Real-Time Model Uncertainty is Real

Brian Ironside and Robert Tetlow find a surprisngly large degree of model uncertainty in the principal macro model used by the Federal Reserve Board:

Real-Time Model Uncertainty in the United States: The Fed from 1996-2003, by Brian Ironside and Robert Tetlow, CEPR Discussion Paper No. 5305: Abstract We study 30 vintages of FRB/US, the principal macro model used by the Federal Reserve Board staff for forecasting and policy analysis.

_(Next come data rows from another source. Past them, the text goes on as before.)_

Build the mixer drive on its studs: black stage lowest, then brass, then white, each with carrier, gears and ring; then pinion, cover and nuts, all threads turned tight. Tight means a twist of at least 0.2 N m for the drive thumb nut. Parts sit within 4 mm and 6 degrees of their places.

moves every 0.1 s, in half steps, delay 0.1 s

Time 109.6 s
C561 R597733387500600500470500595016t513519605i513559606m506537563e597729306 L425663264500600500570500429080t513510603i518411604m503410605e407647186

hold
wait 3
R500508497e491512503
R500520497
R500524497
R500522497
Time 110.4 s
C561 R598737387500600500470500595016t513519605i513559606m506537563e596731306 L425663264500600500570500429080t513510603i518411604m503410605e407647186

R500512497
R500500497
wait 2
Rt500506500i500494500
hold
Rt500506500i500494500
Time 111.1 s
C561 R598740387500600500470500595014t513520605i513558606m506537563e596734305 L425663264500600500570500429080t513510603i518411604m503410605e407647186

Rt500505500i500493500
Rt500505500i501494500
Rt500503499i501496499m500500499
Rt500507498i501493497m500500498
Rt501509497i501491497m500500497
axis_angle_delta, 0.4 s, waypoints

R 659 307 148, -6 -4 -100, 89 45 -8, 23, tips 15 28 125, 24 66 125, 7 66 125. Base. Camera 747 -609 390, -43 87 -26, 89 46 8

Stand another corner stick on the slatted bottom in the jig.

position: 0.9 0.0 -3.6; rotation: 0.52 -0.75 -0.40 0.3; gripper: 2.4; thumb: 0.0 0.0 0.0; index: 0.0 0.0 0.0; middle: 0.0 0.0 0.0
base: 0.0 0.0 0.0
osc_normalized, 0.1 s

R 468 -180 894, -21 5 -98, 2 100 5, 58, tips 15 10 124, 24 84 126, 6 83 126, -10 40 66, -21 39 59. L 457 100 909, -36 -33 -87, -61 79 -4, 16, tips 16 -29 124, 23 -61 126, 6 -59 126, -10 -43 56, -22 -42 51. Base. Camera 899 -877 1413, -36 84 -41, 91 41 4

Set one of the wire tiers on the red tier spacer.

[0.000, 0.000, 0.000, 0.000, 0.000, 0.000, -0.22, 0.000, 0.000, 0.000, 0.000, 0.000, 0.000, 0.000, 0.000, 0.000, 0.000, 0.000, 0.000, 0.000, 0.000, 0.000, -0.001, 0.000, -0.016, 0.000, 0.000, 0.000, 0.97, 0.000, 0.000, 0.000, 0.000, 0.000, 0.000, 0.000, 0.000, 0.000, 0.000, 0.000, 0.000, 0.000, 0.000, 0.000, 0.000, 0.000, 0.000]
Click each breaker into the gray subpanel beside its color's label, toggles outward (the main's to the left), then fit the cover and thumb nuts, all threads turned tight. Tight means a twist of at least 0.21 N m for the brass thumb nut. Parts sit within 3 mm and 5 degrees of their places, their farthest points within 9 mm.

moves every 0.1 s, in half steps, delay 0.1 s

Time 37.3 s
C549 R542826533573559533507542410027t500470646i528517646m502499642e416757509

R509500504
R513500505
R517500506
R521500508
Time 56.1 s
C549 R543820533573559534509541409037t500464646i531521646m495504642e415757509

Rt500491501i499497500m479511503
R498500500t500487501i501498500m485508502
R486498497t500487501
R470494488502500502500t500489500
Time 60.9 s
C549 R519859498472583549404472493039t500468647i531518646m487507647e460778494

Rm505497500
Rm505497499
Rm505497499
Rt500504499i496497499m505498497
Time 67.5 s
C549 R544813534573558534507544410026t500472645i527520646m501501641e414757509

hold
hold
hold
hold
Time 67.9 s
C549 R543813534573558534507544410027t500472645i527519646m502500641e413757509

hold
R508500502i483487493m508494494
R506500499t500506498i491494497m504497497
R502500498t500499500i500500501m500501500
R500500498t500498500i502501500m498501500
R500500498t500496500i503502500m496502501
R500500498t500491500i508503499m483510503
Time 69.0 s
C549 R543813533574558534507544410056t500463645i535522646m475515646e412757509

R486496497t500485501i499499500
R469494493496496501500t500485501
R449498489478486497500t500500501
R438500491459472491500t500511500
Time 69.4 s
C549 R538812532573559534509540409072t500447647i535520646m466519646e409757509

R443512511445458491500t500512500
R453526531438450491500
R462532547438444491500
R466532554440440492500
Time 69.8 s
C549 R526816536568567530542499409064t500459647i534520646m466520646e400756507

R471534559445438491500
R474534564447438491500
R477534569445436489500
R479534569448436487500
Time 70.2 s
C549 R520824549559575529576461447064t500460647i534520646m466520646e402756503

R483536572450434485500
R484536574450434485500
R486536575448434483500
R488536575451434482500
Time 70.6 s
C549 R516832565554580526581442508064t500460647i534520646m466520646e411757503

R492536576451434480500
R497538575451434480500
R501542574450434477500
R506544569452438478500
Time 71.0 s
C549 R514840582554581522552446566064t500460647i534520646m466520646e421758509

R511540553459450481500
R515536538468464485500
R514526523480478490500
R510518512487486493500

To do this, we exploit archives of the model code, coefficients, baseline databases and stochastic shock sets stored after each FOMC meeting from the model's inception in July 1996 until November 2003. The period of study was one of important changes in the US economy with a productivity boom, a stock market boom and bust, a recession, the Asia crisis, the Russian debt default, and an abrupt change in fiscal policy. We document the surprisingly large and consequential changes in model properties that occurred during this period and compute optimal Taylor-type rules for each vintage. We compare these optimal rules against plausible alternatives. Model uncertainty is shown to be a substantial problem; the efficacy of purportedly optimal policy rules should not be taken on faith. We also find that previous findings that simple rules are robust to model uncertainty may be an overly sanguine conclusion. [open link, outline of Lucrezia Reichlin discussion]

    Posted by on Monday, February 20, 2006 at 11:52 AM in Academic Papers, Economics, Monetary Policy | Permalink  TrackBack (0)  Comments (4)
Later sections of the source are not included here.